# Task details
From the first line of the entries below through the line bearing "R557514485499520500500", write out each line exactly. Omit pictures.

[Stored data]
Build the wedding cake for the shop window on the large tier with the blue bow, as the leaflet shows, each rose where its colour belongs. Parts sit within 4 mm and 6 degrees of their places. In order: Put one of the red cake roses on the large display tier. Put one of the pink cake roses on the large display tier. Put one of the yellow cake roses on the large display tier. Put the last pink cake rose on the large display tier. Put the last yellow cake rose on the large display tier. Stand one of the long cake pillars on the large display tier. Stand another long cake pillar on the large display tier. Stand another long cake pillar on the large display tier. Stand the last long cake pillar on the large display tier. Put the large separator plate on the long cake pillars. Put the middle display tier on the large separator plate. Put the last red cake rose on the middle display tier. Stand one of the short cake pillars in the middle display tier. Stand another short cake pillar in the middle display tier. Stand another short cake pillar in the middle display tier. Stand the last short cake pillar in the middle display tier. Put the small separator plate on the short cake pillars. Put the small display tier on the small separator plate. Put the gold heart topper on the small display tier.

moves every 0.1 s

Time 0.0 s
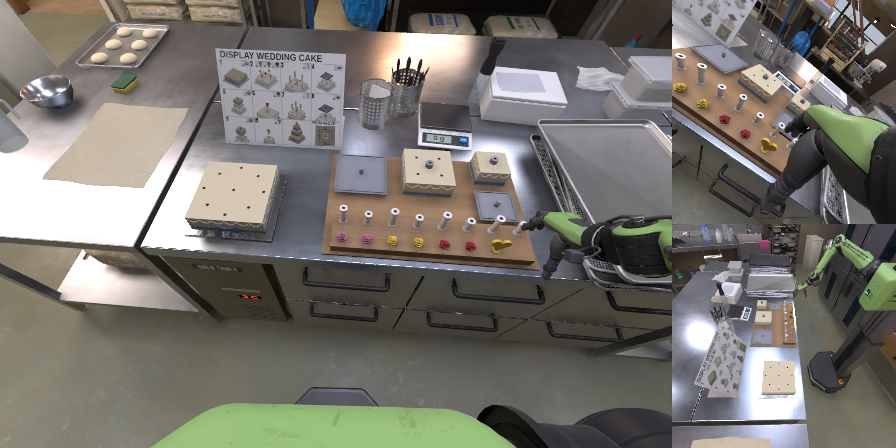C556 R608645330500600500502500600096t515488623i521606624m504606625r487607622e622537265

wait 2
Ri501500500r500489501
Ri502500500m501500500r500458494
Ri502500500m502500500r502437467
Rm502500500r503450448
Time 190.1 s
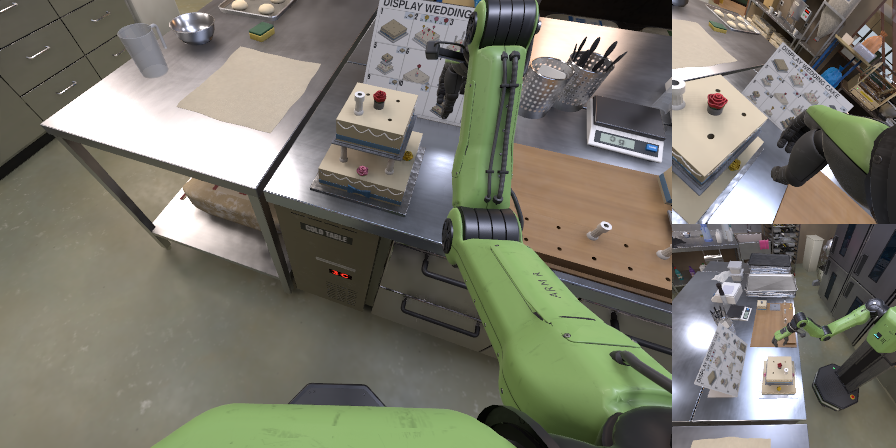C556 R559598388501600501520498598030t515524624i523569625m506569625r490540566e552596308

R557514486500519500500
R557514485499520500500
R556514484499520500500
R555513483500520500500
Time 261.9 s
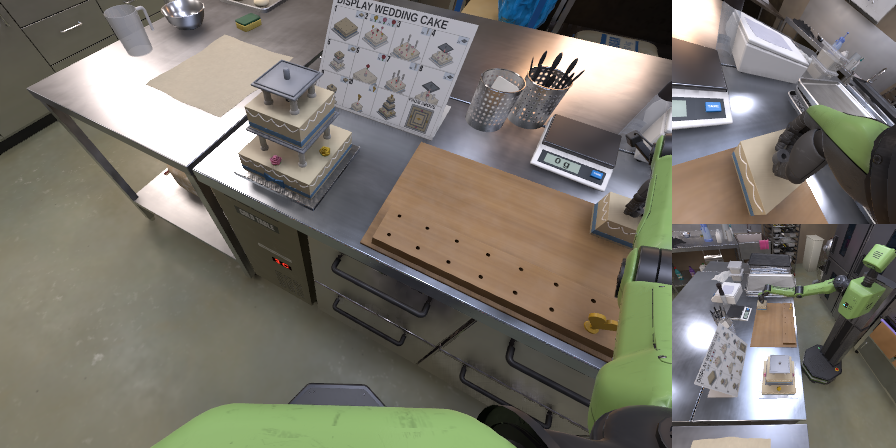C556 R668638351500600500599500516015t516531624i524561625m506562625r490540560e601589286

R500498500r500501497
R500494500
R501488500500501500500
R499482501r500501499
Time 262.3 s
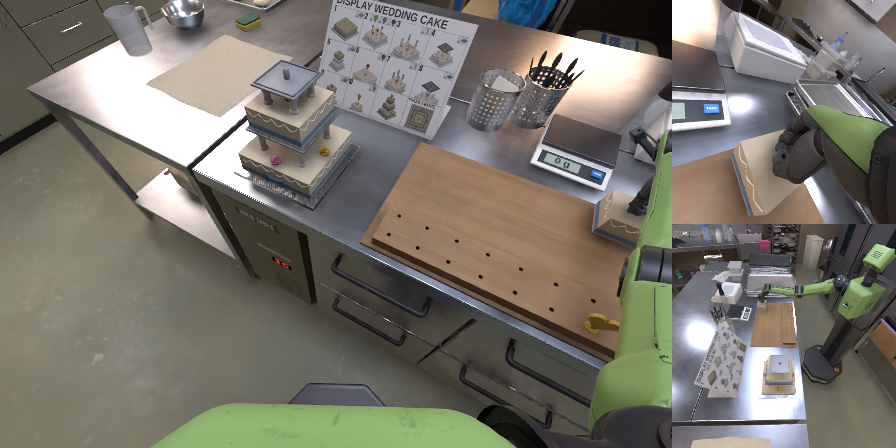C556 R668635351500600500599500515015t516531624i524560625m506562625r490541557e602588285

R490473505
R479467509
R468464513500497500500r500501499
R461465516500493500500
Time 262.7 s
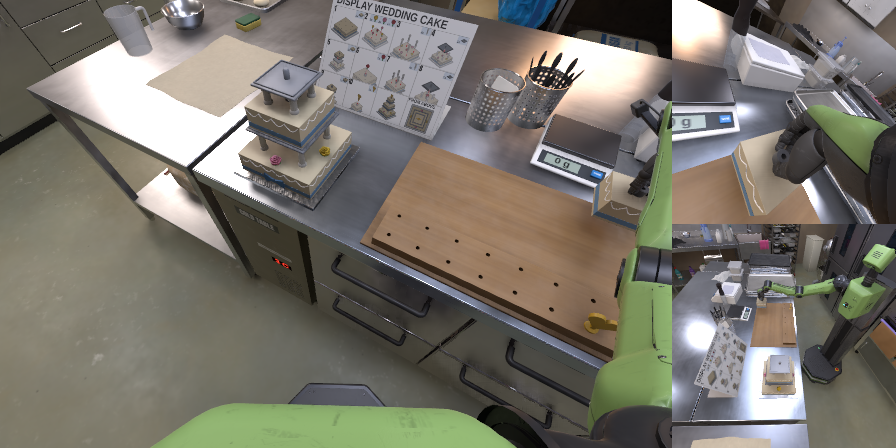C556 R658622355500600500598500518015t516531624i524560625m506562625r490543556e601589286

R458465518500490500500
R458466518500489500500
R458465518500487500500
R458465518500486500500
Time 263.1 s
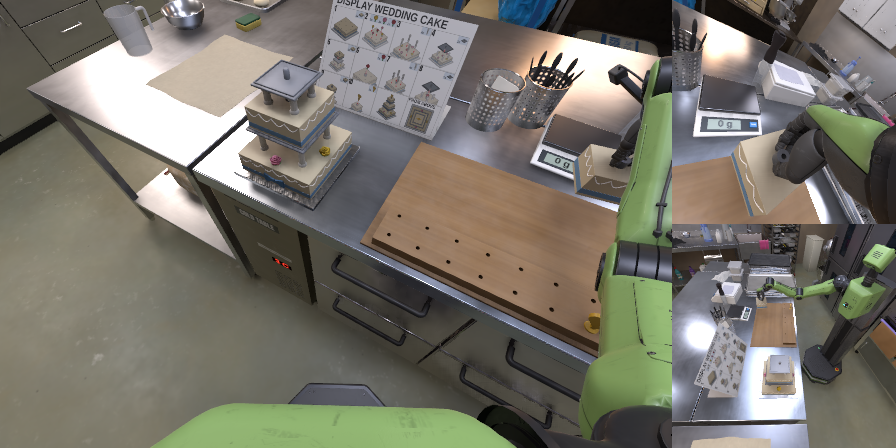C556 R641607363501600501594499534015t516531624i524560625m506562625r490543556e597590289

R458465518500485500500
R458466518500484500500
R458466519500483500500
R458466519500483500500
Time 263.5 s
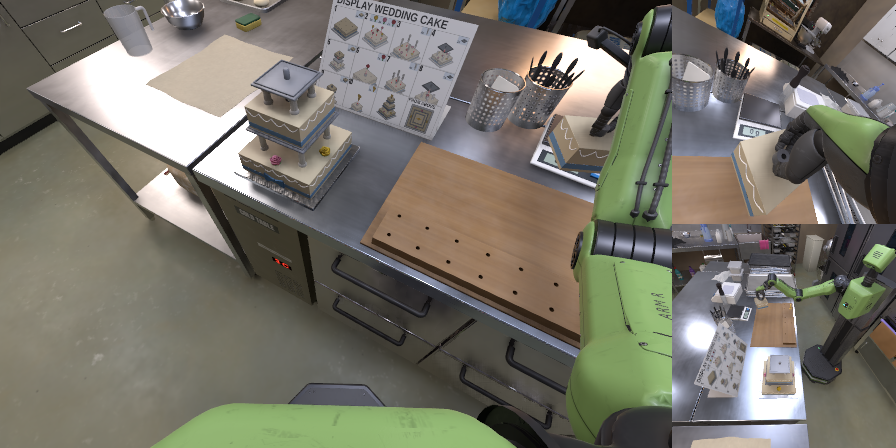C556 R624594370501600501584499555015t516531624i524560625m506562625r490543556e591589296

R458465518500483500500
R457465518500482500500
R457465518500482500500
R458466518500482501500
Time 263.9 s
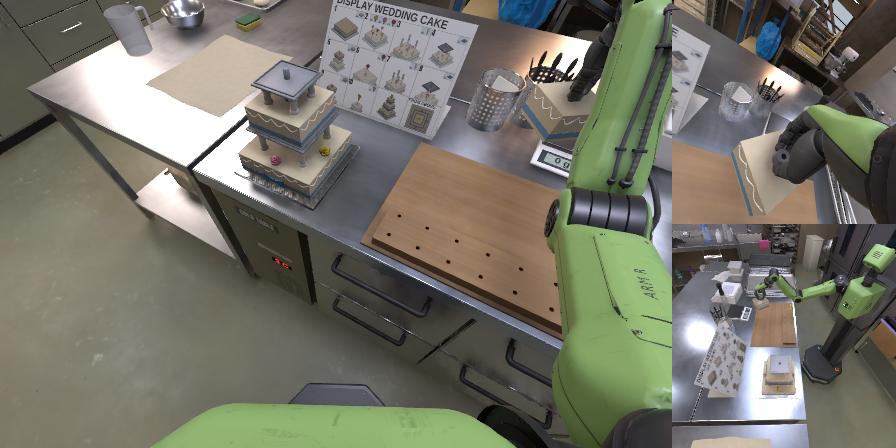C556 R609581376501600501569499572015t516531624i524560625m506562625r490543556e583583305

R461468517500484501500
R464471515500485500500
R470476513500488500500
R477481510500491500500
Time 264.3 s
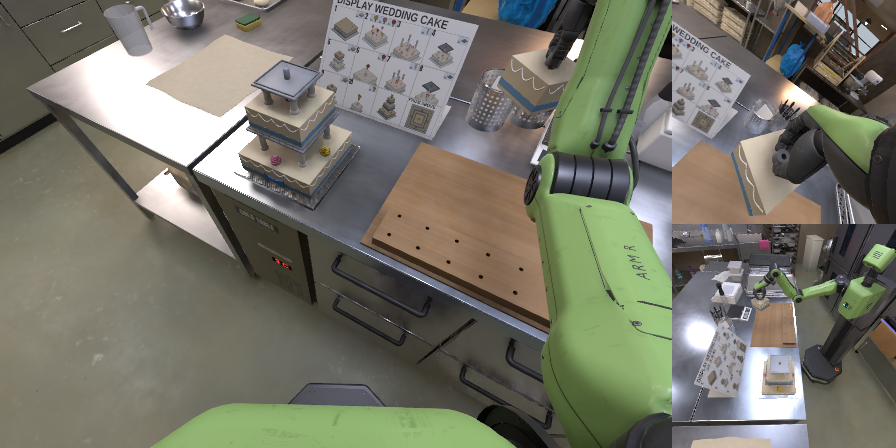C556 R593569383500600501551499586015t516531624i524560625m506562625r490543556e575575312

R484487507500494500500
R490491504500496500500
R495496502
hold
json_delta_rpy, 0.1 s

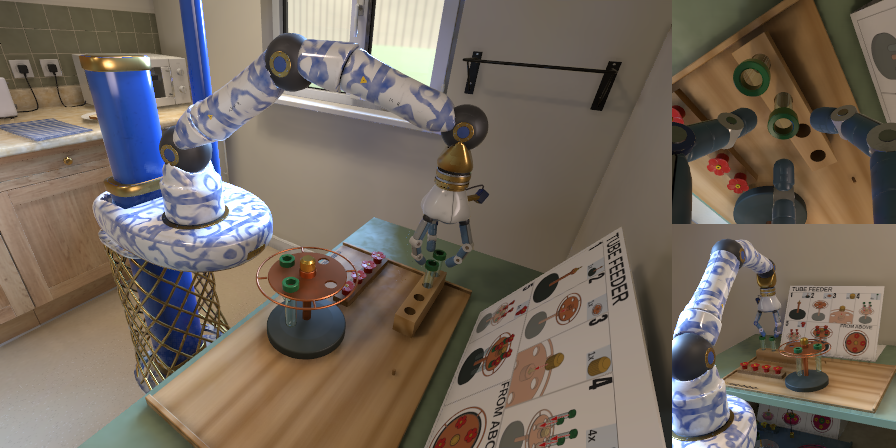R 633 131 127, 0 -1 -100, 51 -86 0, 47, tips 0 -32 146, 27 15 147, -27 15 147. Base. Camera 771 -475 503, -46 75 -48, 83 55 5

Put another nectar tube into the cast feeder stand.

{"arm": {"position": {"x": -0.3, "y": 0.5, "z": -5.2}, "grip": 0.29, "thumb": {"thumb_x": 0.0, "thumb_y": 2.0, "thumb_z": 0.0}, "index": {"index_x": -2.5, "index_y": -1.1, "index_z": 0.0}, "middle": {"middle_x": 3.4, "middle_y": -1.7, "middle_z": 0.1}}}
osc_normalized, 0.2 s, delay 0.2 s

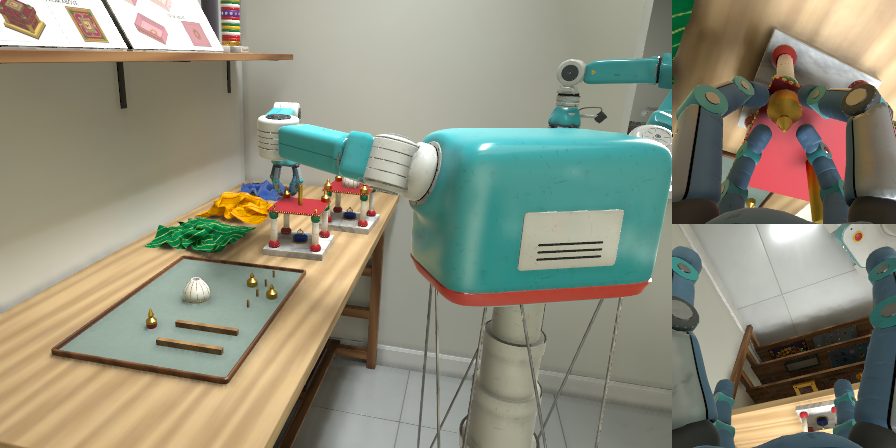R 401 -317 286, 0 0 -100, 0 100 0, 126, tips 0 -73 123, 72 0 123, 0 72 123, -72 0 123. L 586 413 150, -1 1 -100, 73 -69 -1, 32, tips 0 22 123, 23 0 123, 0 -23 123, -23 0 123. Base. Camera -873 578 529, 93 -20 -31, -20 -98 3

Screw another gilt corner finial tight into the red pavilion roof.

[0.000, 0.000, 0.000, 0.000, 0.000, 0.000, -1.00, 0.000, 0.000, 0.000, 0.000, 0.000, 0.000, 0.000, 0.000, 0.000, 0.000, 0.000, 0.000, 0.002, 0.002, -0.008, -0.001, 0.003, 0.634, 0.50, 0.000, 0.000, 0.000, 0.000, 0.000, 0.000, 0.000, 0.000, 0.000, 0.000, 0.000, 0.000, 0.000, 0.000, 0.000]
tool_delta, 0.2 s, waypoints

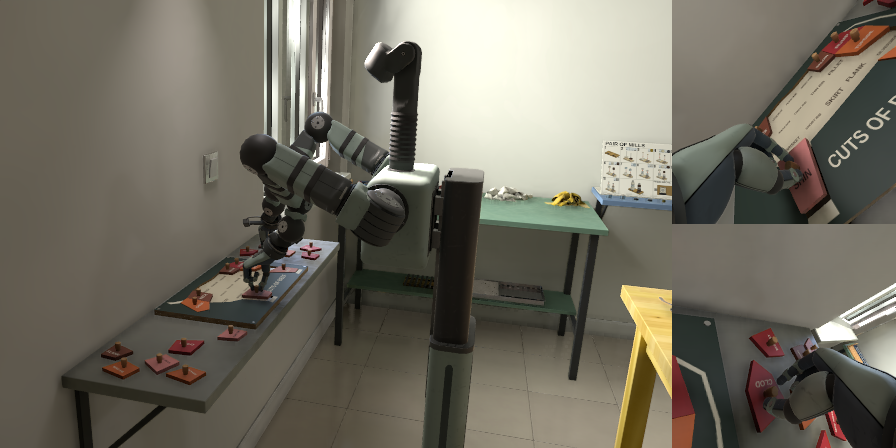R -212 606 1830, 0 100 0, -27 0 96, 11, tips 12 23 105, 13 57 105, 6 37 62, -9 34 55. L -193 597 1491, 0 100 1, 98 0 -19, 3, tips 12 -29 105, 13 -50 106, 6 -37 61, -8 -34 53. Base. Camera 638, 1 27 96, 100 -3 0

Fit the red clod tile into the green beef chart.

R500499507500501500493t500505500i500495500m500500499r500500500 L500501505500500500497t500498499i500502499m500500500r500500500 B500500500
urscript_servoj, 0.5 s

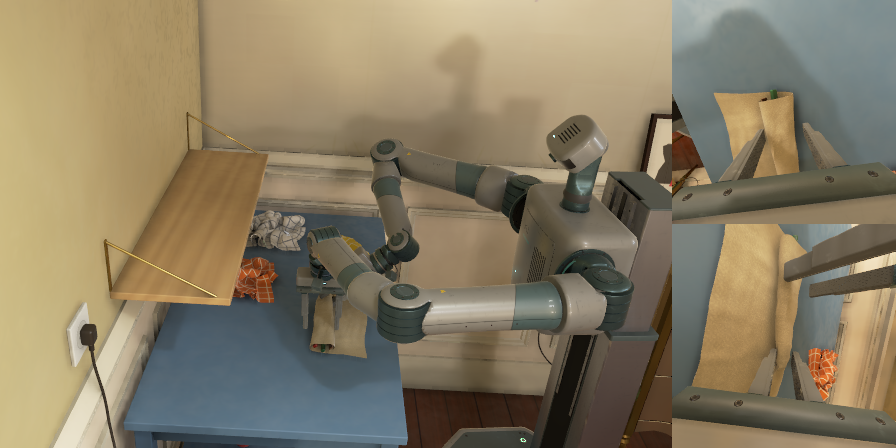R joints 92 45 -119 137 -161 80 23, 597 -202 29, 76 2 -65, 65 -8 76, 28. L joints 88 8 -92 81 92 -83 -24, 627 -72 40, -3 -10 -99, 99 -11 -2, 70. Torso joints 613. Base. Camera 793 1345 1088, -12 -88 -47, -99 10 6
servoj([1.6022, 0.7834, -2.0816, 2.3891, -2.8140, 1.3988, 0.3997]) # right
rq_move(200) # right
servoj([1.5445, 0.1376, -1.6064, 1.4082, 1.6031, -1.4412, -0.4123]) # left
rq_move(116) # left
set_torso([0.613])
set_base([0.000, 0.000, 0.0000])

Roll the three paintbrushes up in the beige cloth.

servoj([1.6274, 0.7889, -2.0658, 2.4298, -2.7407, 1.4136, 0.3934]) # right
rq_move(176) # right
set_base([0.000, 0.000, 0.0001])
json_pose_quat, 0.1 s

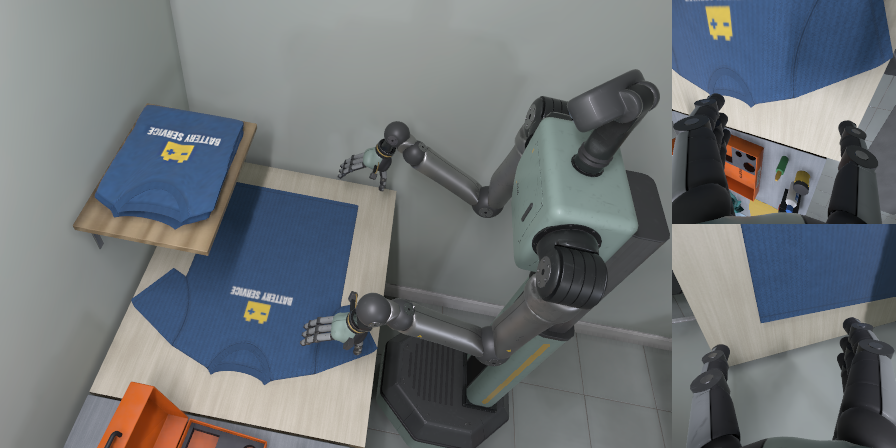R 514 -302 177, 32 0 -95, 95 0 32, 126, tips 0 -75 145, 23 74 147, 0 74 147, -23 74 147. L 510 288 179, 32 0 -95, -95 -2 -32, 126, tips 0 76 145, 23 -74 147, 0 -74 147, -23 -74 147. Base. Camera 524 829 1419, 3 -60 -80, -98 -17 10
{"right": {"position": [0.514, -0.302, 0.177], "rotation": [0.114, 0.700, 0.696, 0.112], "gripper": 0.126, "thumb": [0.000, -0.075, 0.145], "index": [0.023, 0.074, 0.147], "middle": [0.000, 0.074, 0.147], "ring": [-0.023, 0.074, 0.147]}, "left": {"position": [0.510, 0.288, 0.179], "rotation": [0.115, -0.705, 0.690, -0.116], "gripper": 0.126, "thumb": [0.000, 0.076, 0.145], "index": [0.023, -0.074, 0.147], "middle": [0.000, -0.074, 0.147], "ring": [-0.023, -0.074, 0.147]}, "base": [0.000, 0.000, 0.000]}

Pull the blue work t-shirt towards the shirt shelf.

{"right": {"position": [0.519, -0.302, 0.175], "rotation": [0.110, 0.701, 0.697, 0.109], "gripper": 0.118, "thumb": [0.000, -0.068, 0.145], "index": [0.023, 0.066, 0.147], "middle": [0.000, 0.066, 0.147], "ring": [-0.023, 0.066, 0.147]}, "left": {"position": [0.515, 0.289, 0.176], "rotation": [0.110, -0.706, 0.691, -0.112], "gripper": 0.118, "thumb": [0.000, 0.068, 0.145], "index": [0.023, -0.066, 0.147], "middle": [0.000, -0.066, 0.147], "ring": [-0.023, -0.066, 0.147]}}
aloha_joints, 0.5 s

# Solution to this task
Build the wedding cake for the shop window on the large tier with the blue bow, as the leaflet shows, each rose where its colour belongs. Parts sit within 4 mm and 6 degrees of their places. In order: Put one of the red cake roses on the large display tier. Put one of the pink cake roses on the large display tier. Put one of the yellow cake roses on the large display tier. Put the last pink cake rose on the large display tier. Put the last yellow cake rose on the large display tier. Stand one of the long cake pillars on the large display tier. Stand another long cake pillar on the large display tier. Stand another long cake pillar on the large display tier. Stand the last long cake pillar on the large display tier. Put the large separator plate on the long cake pillars. Put the middle display tier on the large separator plate. Put the last red cake rose on the middle display tier. Stand one of the short cake pillars in the middle display tier. Stand another short cake pillar in the middle display tier. Stand another short cake pillar in the middle display tier. Stand the last short cake pillar in the middle display tier. Put the small separator plate on the short cake pillars. Put the small display tier on the small separator plate. Put the gold heart topper on the small display tier.

moves every 0.1 s

Time 0.0 s
C556 R608645330500600500502500600096t515488623i521606624m504606625r487607622e622537265

wait 2
Ri501500500r500489501
Ri502500500m501500500r500458494
Ri502500500m502500500r502437467
Rm502500500r503450448
Time 190.1 s
C556 R559598388501600501520498598030t515524624i523569625m506569625r490540566e552596308

R557514486500519500500
R557514485499520500500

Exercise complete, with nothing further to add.